SCExAO: It is installed on the Subaru telescope and uses the original 188-unit AO system, then SCExAO has been upgraded with a 2000-unit AO system to replace the original imaging system. Finally, SCExAO is designed to cooperate with various high-contrast imaging systems. SCExAO can be used as a test platform for the research of high-contrast imaging technology [97, 98]. The primary motivation for such instrumentation is the direct detection of planetary mass companions at contrasts of 10\(^{-5}\) -10\(^{-6}\) with respect to the host star, at small angular separations from the host star.

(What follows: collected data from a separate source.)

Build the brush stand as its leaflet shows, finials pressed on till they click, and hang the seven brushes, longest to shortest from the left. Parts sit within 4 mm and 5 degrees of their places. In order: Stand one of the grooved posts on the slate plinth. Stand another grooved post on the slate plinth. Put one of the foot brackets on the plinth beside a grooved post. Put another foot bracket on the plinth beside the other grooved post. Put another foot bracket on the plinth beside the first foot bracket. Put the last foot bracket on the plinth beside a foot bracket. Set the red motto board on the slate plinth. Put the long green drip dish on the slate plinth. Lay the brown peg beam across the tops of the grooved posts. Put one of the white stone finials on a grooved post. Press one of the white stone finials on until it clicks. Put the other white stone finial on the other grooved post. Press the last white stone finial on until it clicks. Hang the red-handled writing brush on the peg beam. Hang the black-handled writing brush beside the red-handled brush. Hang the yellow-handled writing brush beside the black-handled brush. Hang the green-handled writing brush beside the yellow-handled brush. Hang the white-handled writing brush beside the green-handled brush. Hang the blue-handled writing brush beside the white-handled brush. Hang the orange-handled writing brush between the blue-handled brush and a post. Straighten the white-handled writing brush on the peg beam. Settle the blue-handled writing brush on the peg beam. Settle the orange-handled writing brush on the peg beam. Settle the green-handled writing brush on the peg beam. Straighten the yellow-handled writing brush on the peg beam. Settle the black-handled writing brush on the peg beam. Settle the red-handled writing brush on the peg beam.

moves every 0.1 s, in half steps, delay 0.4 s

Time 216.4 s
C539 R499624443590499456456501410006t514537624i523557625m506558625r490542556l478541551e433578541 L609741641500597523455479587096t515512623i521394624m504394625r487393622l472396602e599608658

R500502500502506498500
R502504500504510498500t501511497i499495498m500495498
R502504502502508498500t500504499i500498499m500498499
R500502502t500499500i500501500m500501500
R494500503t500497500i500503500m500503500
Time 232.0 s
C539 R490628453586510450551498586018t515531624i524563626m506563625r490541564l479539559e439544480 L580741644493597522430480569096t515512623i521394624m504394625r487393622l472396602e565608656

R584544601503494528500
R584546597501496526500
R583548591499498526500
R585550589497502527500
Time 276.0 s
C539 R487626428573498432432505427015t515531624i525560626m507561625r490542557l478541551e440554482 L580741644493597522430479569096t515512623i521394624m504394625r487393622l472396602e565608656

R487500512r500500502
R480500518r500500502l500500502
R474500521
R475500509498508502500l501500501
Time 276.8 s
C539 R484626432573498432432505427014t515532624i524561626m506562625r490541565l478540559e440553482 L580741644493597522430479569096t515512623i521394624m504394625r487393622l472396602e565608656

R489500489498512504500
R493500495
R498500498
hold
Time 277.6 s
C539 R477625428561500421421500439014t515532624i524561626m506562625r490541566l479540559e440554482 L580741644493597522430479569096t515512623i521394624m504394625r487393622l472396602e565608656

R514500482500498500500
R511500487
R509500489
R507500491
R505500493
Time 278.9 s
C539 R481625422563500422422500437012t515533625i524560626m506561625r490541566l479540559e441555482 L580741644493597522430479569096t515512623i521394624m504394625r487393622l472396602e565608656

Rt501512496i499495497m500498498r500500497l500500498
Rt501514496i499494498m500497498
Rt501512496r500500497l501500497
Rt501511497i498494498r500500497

Researchers recently report the new direct imaging discovery of a low-mass companion to the nearby star, HIP 109427, as shown in Fig. 18, with the SCExAO instrument coupled with the Microwave Kinetic Inductance Detector Exoplanet Camera(MEC) and CHARIS integral field spectrograph [99]. CHARIS data reduced with reference star point spread function(PSF) subtraction yield 1.1-2.4 \(\mu\)m spectra. This work shows the potential for ExAO systems to utilize speckle statistics to directly image faint companions to nearby stars near the telescope diffraction-limited.

Fig. 18
figure 18

Total intensity image of HIP 109427 B taken with SCExAO at Y and J band where the location of the companion has been circled in red (Adapted with permission from [99], copyright The American Astronomical Society)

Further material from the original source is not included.